Так вот, в понедельник с Борисом я вошел наконец в его квартиру.
«Странно, почему абажур разбит?» — сказал Борис. А я увидел разбитые в мелкие куски стекла окна, потом против окна увидел в стене дыру, а диван под ней оказался засыпанным известкой. Стало ясно: осколок того снаряда, что разорвался на углу Невского и канала, достиг нашего дома (это метров триста, не меньше), пробил окно Бориса, прошел над столом (случайность, что Борис не сидел за столом!). Борис позже нашел этот длинный, иззубренный осколок, длиною сантиметров в двадцать.
«Скверное предзнаменование! — сказал Борис. — В новой квартире!..» — «Напротив, хорошее! — успокоил я его. — Это вроде прививки». Мы рассмеялись.
Кстати, собранные мною в моей разбитой квартире осколки, оказывается, можно сложить так, что они составляют полуокружность задней половины снаряда. Поэтому я определил калибр — 155 миллиметров. Осколки эти я решил сохранить: будет что вспомнить когда-нибудь после войны!
На днях я ремонтировал в новой квартире буфет. Он в нескольких местах пробит осколками, левая дверка расщеплена, разбита на куски. Тогда же приклеил я к обеденному столу отбитые снарядом дубовые ножки, вклеил в зеркальный шкаф несколько кусков, выщербленных осколками…
Надо все делать так, как будто ни обстрелов, ни ежеминутной опасности нет…
Я часто думаю об этом слове: надо. И уже давно делаю все то и только то, что надо. Ни больше, чем надо, ни меньше. А именно: надо ехать обедать — еду. Надо отправиться на телеграф — отправляюсь. Есть дело в Союзе писателей — направляюсь туда. Обстрел или не обстрел… Если есть возможность и время — пережидаю. Если нет — не жду. Надо!
Но зато я ничего не делаю из того, что «не надо». Кроме того, что времени всегда не хватает, есть еще и некое психологическое: делай только то, что необходимо, не суетись, не делай ничего лишнего — ну и положись на поговорку: «чему быть, того не миновать».

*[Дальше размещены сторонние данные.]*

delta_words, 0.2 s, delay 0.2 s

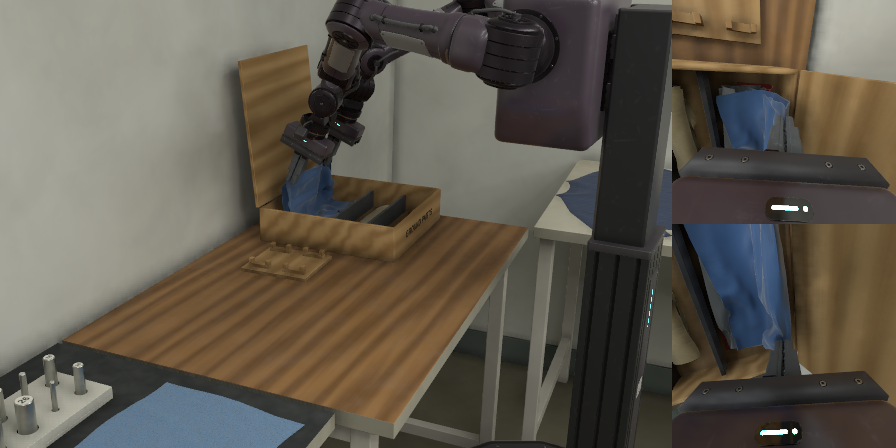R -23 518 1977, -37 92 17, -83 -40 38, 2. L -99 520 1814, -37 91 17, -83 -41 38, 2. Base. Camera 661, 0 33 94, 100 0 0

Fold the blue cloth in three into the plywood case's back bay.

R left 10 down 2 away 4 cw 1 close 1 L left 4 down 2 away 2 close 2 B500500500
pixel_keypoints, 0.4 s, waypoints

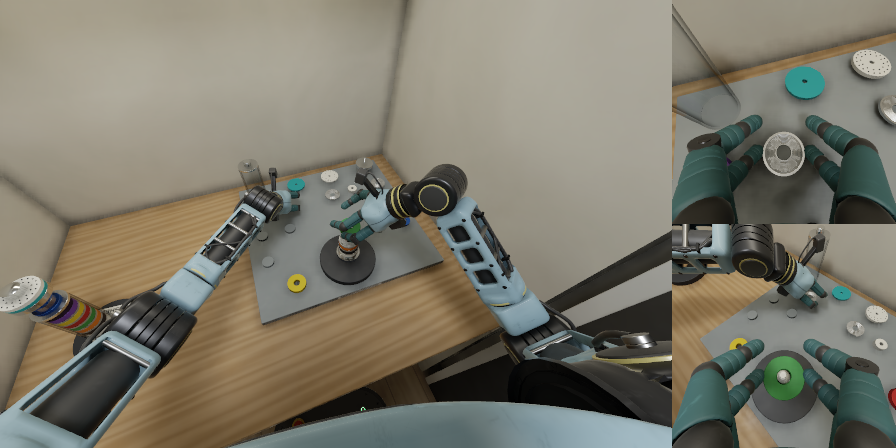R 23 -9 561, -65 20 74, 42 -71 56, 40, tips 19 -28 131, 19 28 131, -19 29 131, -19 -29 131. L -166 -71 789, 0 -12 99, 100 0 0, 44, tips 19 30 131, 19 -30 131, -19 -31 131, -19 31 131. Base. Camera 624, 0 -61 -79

Характерно: в прошлую мировую войну, к концу ее, в русском обществе поднялась волна мистицизма, религиозности, суеверия. Этого у нас теперь нет.
Очень изменился народ с тех пор, стали мыслить трезво, реалистически, материалистически. Двадцать пять лет революции сделали свое дело. Даже в такой обстановке, какова ленинградская, нет ничего напоминающего об этих явлениях, возникающих обычно, когда народ пребывает в тревоге, в опасности.

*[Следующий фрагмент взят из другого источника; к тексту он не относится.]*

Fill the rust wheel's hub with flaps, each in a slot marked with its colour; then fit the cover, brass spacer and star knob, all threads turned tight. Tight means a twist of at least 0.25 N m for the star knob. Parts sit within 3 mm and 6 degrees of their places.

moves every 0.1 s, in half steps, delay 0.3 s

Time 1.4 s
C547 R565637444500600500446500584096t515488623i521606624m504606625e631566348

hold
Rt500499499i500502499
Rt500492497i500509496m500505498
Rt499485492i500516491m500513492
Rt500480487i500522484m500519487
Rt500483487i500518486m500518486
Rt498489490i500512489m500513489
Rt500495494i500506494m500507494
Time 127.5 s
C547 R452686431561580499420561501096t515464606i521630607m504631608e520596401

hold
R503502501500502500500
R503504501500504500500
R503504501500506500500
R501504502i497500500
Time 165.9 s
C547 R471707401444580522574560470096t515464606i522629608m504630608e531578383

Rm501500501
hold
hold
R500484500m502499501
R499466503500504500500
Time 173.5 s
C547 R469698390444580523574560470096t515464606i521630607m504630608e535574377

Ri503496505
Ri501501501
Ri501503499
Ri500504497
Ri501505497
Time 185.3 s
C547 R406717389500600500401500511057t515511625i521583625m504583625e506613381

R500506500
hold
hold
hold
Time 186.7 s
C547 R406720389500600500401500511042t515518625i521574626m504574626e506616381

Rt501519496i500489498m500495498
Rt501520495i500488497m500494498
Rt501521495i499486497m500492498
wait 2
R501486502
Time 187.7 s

Ныне народ трезв, спокоен. Уверен, что Гитлеру — крышка, хотя никто не может сказать, будет ли сам жив и цел завтра. Но никто в городе не сомневается в том, что Ленинград, как и вся страна, будет существовать свободно и нерушимо, что враг будет разбит, сокрушен, уничтожен.
А это — очень много значит. Это — условие», дающее людям крепость воли и духа. Конечно, перед лицом смертельной опасности, непреходящей, ежечасной, люди ищут для себя спокойствия в неких «мерах по обеспечению своей безопасности», порой явно имеющих для них только психологическое значение.
Например: при обстреле человек переходит из одной части комнаты в другую, садится на тот, избранный им для часов обстрела стул, у какой-либо более крепкой, по его представлению, стены. Здесь, ему кажется, безопаснее.